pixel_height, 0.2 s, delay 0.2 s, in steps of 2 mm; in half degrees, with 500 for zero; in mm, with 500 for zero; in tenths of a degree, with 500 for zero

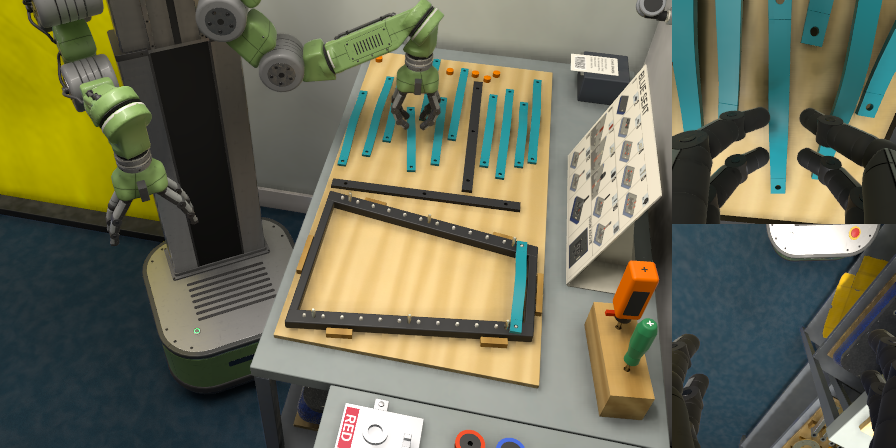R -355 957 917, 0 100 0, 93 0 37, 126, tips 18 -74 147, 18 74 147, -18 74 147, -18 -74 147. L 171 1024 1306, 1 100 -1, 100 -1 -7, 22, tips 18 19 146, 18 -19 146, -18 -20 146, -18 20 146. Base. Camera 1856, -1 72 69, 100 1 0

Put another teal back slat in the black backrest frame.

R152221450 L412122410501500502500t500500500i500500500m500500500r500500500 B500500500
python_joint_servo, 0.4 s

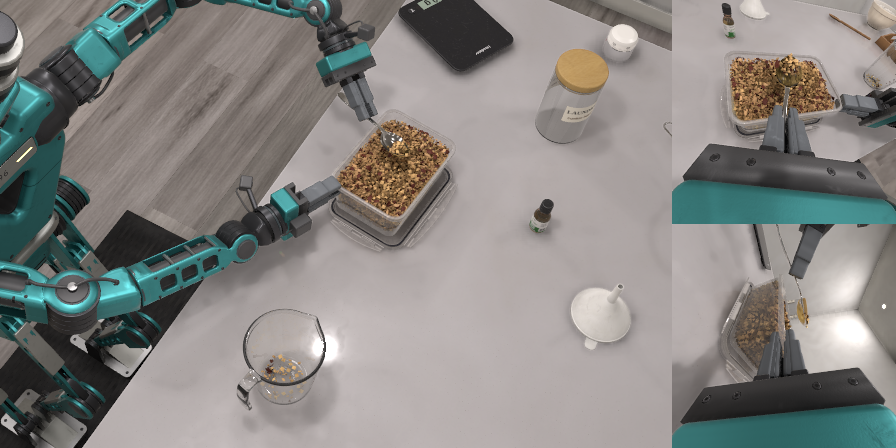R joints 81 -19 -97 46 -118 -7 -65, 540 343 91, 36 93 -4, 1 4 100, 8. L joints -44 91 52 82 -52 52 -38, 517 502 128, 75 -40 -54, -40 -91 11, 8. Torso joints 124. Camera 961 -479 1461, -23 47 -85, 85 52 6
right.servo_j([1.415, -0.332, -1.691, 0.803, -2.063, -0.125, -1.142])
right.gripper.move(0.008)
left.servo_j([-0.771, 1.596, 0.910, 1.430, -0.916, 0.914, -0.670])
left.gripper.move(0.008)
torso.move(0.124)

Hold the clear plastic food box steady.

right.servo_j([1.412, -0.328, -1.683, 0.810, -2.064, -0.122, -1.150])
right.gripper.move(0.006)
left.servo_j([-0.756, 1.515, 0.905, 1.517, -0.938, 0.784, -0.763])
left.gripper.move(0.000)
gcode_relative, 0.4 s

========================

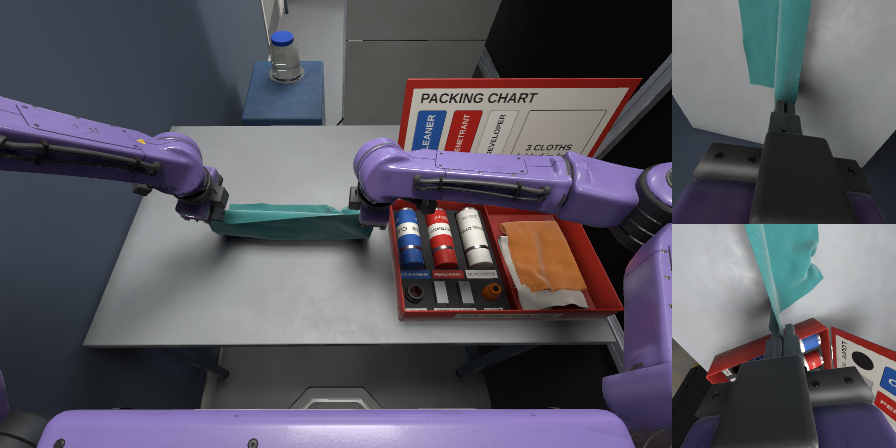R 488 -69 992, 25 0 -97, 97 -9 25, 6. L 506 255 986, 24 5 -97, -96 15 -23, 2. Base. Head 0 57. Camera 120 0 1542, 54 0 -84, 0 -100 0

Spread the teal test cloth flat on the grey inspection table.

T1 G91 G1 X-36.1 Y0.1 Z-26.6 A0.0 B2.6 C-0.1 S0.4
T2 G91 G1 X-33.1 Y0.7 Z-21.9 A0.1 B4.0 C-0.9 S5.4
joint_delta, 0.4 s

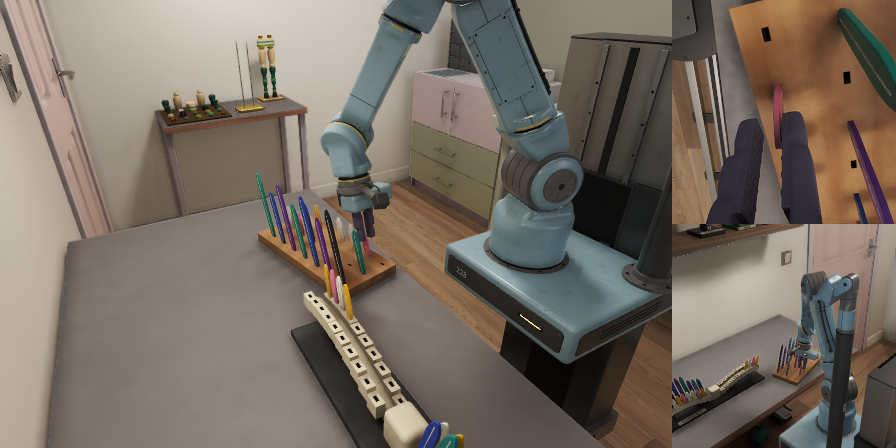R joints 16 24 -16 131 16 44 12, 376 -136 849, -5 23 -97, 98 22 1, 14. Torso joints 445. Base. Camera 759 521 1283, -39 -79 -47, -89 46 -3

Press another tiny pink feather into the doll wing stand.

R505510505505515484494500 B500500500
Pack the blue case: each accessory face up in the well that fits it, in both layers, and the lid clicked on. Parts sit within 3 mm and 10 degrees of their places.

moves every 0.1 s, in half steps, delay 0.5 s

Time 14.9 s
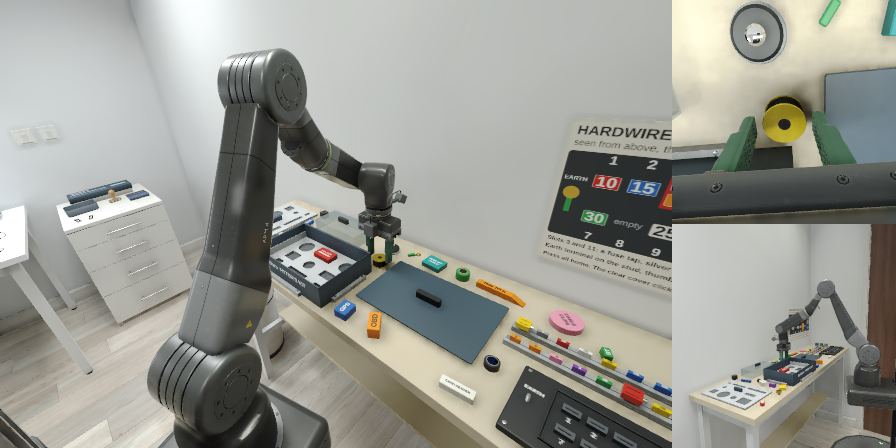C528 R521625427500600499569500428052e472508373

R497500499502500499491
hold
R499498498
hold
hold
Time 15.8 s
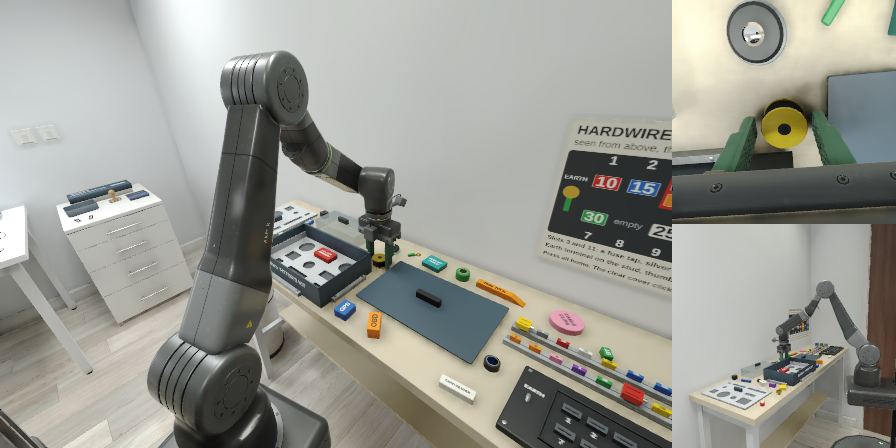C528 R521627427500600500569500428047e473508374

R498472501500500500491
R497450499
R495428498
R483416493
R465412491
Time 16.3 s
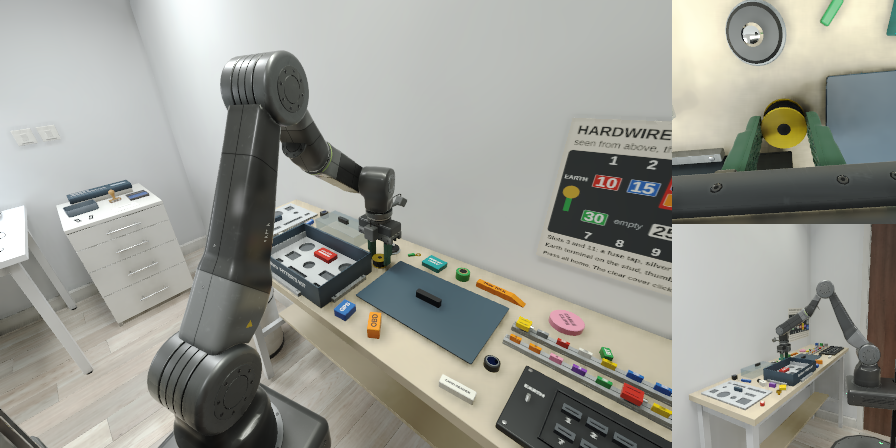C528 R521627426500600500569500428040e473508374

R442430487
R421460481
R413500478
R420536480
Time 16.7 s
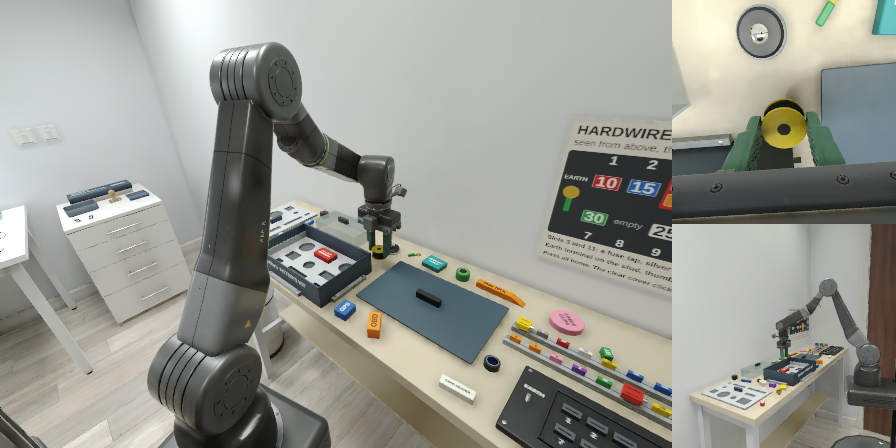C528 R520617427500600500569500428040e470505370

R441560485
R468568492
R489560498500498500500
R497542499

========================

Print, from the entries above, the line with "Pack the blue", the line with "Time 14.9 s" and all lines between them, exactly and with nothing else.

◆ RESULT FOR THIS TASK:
Pack the blue case: each accessory face up in the well that fits it, in both layers, and the lid clicked on. Parts sit within 3 mm and 10 degrees of their places.

moves every 0.1 s, in half steps, delay 0.5 s

Time 14.9 s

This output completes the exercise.